14. Klik next untuk melanjutkan.

15. Klik next untuk melanjutkan.


16. Kemudian masuk ke dialog untuk memilih jenis hardisk yang akan di buat.

1. Image yang mengembang secara dinamis

Ukuran hardisk yang dimaksud, tidak akan langsung diciptakan sesuai dengan apa yang dimaksud. Misalnya jika kita menghendaki ukuran 8 giga, maka hardisk yang tercipta sebesar 8 giga, namun menyesuaikan dengan instalasi yang terjadi. Yaitu ketika instalasi hanya memakan 5 giga, maka dalam hardisk sebenarnya hanya tersimpan 5 giga, bukan 8 giga, karana yang 3 giga belum terpakai.

2. Image ukuran tetap

Ukuran hardisk yang dimaksud, akan langsung tercipta sesuai dengan yang dimaksud. Missal, jika menghendaki 8 giga, maka hardisk yang tercipta berukuran 8 giga, dan memakan tempat di hardisk nyata sejumlah 8 giga, walaupun instalasi hanya 5 giga.

Setalah kita tentukan (disarankan memilih yang mengembang dinamis), kita pilih Next untuk melanjutkan.

 

Selanjutnya kita akan menentukan besarnya ukuran hardisk virtual yang akan dibuat. Serta, nama hardisk dan posisi penyimpanan hardisk yang akan kita buat. Kemudian klik Next.

 

 

Kemudian resume dari instalasi computer virtual yang kita buat akan muncul. Selanjutnya klik finish untuk selesai. Dan kita bisa memulai untuk menggunakan computer virtual yang telah dibuat.

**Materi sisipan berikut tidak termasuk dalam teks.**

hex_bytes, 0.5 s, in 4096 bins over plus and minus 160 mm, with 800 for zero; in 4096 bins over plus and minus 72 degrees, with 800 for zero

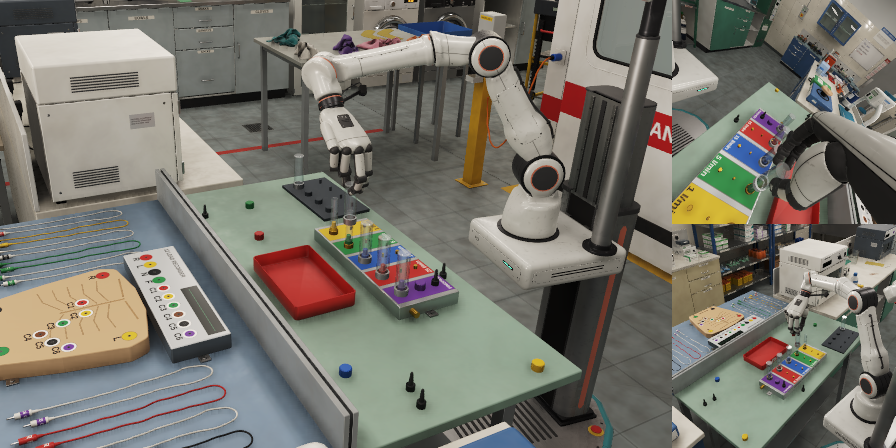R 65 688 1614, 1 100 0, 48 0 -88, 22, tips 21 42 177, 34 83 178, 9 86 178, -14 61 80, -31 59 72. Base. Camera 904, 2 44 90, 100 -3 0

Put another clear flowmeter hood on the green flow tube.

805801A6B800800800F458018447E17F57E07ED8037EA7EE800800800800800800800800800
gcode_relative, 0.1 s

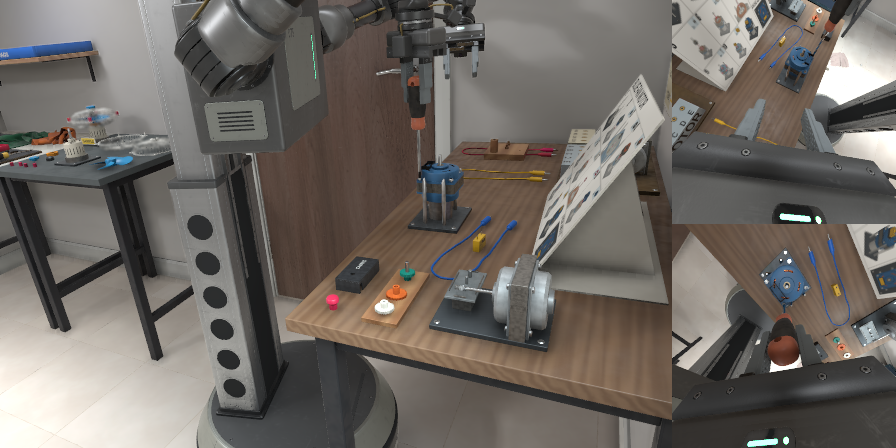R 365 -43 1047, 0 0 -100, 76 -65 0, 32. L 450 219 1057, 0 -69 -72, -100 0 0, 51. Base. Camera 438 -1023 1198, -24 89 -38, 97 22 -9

17. Memulai Komputer dengan virtual pada Virtual Box

 

Setelah selesai instalasi sebuah computer virtual maka, halaman pertama virtualbox sekarang sudah berbeda dengan yang sebelumnya. Yaitu sudah muncul sebuah computer virtual dengan nama linux yang siap untuk dijalankan. Namun untuk proses instalasi, kita memerlukan beberapa settingan terhadap computer virtual yang kita buat. Pertama, klik star lalu pilih backtrack yang disimpan dalam file anda yang berformat iso. Saat Backtrack dijalankan dan keluar tampilan menu, maka pilih menu paling atas yaitu Default Boot Text Mode lalu enter dan tunggu beberapa saat dan login dengan “startx” lalu tekan enter.

 

Backtrack telah dapat dijalankan dengan live cd, jika ingin menginstalnya dalam virtual box cukup pilih menu Install Backtrak yang ada di desktop dan ikuti tahapan instalasinya.

 

Setting IP Address

Melakukan setting IP address pada backtrack di virtual box dan IP address di Sistem operasi Induk misalkan Windows 7 agar saling terkoneksi. Untuk Setting IP Address pada Backtrack:

  1. Jalankan aplikasi virtual box pilih menu setting, kemudian network, lalu pilih bridge adapter lalu ok.
  2. Jalankan Backtrack di virtual box, jika saat pengaturan Network Backtrack sedang dijalankan lakukan restart pada backtrack setelah setting network dilakukan.
  3. Untuk setting IP address di Backtrack, Jalankan terminal kemudian ketikkan

#ifconfig eth0 192.168.3.9 netmask 225.255.255.0, lalu tekan Enter

N/B : 192.168.3.9

(IP address yang  digunakan untuk IP address backtrak ketika praktikum)

Untuk melihat hasil ketik “ifconfig” lalu tekan Enter.

 

 

 

Setting IP address di Windows 7 :

1. Masuk ke Control Panel dan pilih Network, internet, dan Sharing center

2. Pilih Change adapter setting dan klik kanan pada Wireless Network Connection pilih properties.

3. Pilih TCP/IP v4 lalu klik properties

4. Lalu ketik :

Ip address : 192.168.3.10 (contoh pada saat praktikum)

Netmask : 255.255.255.0 Lalu OK

 

 

Untuk memastikan apakah jaring sudah terkoneksi antara Backtrack yang ada di VirtualBox dengan Window 7 adalah sebagai berikut ini:  Jalankan terminal Backtrack dan ketik ping 192.168.3.10 lalu enter.